Research into environmental change is challenging; I have been researching human effects on the planet for nearly 40 years and have published more than 100 papers on the topic. Scientists often must look back into the geologic record, where cause-and-effect is obscure and experimentation impossible.

The best science survives only after careful scrutiny by a wide circle of scientists whose expertise cuts across relevant disciplines.

When educating yourself about environmental issues, how should you decide what is good science and what is junk science?

First, I recommend reading long-established publications that report science to the public. Start with Discover, National Geographic, Scientific American, Science News or the science pages of The Economist. If you are hardy, move onto Science Magazine, the New Scientist or Nature.

Second, I'd write (e-mail is fine) scientists at your local colleges and universities to ask their opinion on specific questions in their area of expertise (check their department's Web site). Don't bias their response by telling them what you think; merely ask them what they think about something specific. You'll be surprised at how many of them will respond to a question asked without bias.

Third, I'd avoid getting information from Web sites and newsletters from groups with an obvious agenda.
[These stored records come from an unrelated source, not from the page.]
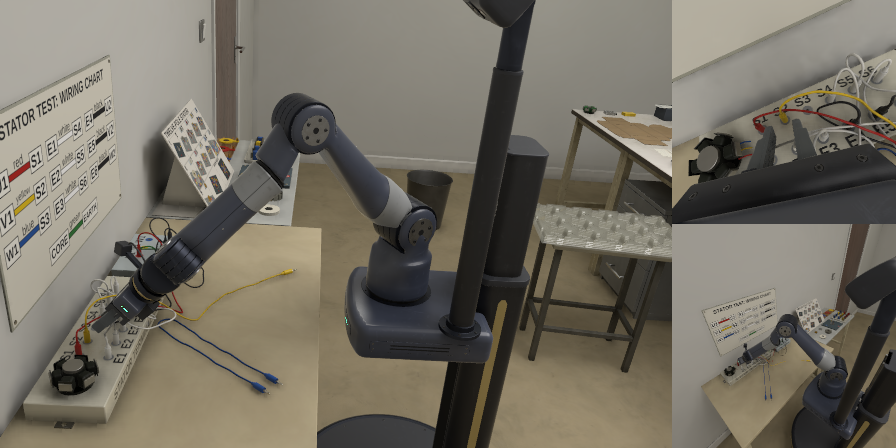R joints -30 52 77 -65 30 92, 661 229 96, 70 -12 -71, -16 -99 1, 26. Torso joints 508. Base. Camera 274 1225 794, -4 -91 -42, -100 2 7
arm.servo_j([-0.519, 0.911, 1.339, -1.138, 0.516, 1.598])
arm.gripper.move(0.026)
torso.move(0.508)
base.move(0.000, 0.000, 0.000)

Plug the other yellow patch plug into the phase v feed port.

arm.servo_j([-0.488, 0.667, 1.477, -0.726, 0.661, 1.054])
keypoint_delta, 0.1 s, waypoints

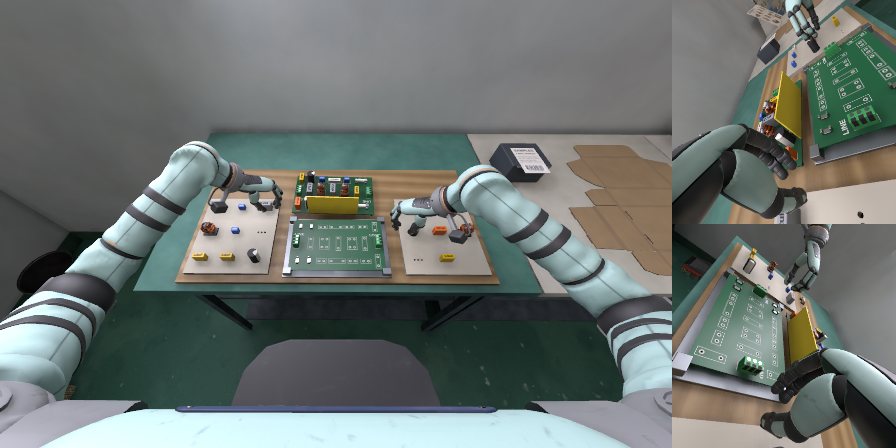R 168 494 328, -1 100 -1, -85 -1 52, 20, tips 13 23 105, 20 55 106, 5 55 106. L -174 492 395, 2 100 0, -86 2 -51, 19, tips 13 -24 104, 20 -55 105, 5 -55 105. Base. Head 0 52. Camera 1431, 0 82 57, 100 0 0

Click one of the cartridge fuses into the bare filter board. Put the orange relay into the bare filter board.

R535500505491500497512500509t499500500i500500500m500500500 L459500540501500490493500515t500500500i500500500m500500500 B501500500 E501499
Land developers are not likely to favor the protection of vernal pools, electric utilities are not likely to report on the connection between global warming and coal and fishermen are not likely to advocate limits on their catch. Those who have no vested interest in whether mercury is removed from the atmosphere are apt to give you the best opinion on the problems mercury might cause in the environment.

Fourth, I'd avoid getting information from blogs or newspaper comment pages if they contain political undertones, personal attacks, profanity and capitalization for emphasis. A comment should be signed with the full name of the person posting the material; if they need to hide behind an Internet signature, it's probably not worth reading.

Finally, think about the environment. What has happened to the Earth in your lifetime - places you remember and the nature you once enjoyed? What type of environment do you want to leave for the future?